Recovering addicts do listen to their therapists most of the time but the real talking and support comes from the peer support of their roommate or the peer support from those recovering in the same addiction treatment program. Recovering addicts tend to trust a peer who is closest to them. Those in recovery see their peers as people who honestly do know exactly what is going on. This relationship makes a recovering person’s peers their best choice when they need someone to talk to.

Positive Peer Support

Also, positive peer support is a big help in staying sober past living in a sober environment. Always having positive peer support is motivation to stay sober.
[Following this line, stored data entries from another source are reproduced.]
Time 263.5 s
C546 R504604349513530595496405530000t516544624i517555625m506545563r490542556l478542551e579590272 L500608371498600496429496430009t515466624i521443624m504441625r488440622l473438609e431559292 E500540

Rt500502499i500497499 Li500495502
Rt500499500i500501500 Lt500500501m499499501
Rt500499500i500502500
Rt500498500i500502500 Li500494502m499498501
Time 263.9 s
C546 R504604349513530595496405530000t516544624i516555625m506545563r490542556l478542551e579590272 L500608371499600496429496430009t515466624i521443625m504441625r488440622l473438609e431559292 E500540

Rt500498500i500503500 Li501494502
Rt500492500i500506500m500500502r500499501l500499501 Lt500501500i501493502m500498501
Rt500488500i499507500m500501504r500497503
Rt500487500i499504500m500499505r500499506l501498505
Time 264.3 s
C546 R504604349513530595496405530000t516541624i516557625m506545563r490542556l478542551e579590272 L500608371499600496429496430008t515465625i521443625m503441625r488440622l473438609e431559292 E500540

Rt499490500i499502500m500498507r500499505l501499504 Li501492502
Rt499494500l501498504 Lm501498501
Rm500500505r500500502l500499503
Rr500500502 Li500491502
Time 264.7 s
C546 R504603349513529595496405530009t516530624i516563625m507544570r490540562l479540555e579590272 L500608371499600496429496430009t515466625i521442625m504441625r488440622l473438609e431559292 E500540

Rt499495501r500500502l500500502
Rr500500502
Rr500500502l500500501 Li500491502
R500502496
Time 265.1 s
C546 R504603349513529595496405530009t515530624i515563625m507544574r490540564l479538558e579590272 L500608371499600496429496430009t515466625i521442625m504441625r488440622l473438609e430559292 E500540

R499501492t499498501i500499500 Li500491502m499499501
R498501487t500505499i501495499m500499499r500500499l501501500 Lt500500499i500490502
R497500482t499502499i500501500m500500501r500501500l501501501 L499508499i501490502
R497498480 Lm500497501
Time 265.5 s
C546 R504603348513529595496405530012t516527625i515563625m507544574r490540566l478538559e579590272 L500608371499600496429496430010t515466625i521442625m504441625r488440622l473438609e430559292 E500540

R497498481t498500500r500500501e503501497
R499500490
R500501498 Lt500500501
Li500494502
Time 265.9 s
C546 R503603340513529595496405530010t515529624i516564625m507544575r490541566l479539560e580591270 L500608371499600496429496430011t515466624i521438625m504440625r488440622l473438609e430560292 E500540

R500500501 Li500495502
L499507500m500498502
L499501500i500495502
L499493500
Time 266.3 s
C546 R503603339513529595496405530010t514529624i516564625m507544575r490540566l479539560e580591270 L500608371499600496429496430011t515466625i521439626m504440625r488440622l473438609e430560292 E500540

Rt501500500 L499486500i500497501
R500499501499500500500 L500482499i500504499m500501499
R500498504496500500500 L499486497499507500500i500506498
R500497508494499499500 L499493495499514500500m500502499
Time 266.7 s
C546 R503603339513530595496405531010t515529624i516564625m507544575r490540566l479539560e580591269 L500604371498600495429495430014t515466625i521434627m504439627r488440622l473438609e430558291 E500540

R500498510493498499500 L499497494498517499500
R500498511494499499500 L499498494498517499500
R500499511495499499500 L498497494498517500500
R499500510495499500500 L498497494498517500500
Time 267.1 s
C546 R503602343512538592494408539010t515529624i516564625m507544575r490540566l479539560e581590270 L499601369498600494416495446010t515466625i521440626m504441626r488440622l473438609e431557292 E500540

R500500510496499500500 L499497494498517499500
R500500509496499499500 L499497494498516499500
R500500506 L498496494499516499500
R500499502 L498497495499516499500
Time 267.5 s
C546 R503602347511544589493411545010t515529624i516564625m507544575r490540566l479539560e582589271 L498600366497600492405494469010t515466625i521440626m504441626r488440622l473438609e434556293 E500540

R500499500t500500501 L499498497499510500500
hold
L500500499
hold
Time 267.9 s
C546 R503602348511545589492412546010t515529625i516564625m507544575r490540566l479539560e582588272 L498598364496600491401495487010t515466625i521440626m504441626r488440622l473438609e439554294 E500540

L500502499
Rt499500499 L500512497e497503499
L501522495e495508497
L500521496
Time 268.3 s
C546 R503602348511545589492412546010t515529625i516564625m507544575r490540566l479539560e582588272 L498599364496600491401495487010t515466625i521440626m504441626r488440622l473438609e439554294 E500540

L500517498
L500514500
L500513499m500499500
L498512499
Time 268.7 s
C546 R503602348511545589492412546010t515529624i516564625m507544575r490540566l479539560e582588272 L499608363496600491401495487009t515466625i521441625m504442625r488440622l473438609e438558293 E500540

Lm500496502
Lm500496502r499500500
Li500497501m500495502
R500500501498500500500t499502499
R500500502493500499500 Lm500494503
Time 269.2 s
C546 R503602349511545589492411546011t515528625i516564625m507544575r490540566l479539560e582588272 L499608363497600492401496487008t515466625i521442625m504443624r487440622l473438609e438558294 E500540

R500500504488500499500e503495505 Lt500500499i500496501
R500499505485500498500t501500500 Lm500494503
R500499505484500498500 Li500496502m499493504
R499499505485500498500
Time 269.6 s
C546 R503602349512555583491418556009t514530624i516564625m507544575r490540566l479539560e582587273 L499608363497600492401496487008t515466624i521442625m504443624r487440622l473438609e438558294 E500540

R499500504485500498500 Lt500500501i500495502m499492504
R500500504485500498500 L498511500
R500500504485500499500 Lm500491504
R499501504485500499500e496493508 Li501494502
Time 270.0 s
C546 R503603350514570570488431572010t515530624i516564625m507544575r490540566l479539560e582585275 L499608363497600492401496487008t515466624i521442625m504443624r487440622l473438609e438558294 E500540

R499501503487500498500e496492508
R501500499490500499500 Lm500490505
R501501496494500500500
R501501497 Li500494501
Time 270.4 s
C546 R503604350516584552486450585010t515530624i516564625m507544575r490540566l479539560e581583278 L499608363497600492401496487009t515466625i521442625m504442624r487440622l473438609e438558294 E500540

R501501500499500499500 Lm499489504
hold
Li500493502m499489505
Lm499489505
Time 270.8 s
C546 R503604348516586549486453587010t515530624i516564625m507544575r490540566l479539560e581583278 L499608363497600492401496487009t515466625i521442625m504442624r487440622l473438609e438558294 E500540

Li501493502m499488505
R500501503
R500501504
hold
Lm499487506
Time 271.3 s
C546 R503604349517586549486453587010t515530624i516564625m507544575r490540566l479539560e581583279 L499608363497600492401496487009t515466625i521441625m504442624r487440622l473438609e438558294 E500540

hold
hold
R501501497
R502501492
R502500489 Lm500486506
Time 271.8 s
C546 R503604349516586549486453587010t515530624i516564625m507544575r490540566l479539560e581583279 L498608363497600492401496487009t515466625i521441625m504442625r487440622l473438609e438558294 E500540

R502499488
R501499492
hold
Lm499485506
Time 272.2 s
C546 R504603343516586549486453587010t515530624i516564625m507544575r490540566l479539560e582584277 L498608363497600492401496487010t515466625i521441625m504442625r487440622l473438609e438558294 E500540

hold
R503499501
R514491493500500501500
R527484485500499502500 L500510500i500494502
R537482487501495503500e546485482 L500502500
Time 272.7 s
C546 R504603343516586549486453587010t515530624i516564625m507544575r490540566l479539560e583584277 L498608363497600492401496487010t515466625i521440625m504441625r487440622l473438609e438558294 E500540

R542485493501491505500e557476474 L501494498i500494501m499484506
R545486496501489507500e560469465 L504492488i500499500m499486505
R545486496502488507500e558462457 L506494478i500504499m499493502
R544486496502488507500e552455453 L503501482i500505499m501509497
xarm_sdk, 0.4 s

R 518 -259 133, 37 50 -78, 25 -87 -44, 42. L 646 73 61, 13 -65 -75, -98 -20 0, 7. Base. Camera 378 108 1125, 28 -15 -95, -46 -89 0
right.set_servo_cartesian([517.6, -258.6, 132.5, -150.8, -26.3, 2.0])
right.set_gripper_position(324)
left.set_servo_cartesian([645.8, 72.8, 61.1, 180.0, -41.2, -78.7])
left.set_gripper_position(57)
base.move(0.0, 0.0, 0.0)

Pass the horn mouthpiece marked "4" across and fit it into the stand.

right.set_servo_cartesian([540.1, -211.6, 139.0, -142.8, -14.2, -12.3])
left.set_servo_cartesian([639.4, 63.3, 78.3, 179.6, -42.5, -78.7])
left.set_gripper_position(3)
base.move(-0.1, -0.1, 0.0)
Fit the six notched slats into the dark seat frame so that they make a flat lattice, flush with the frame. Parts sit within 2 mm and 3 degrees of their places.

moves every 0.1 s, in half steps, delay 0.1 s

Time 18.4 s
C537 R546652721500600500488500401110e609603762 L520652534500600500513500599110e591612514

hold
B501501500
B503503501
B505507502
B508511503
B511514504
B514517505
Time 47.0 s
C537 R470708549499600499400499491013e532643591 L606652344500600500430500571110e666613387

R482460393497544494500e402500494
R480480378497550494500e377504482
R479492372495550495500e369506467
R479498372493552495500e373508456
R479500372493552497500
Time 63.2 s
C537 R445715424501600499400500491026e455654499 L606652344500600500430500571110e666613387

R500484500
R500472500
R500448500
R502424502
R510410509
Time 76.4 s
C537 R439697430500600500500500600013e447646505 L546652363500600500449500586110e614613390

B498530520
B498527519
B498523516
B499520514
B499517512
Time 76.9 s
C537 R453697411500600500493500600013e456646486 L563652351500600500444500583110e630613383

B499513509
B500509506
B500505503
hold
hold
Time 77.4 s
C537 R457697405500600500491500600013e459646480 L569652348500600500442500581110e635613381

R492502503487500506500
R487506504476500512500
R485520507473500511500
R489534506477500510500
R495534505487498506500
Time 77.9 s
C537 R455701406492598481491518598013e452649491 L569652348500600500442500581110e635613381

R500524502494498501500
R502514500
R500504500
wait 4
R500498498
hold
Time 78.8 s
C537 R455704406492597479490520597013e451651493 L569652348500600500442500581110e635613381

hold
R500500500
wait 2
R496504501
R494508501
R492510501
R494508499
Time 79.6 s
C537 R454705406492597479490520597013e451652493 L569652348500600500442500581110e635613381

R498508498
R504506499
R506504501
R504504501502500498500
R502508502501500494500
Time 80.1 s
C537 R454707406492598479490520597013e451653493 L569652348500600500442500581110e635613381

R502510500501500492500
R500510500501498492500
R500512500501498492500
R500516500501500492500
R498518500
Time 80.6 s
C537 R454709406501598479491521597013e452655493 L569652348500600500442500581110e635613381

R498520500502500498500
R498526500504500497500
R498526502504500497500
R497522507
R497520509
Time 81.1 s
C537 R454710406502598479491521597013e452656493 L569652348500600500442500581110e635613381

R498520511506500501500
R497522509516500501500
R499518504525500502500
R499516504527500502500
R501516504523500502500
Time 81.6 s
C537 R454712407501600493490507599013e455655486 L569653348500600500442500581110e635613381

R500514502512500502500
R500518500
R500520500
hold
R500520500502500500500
While recovering in an addiction treatment program, the friends that recovering addicts make can create a positive peer support system that they will need when they are no longer living in the structured, sober environment of an addiction treatment program. Making friends who share the same goal of staying sober and staying away from the things that may cause a relapse is important to long-term sobriety. When a recovering addict leaves an addiction treatment program and goes back to the friends they had during their addiction, they will be tempted back into addiction and it will make staying sober harder. Surrounding the recovering addict with people, who want to do the right thing by staying sober, will help the recovering addict to do the right thing too.

Peer support is essential to staying sober. Peer support can provide the necessary push to keep someone sober and actively staying sober. Encouragement from a positive peer support system can help recovering addicts to the right thing for their sobriety for a long time.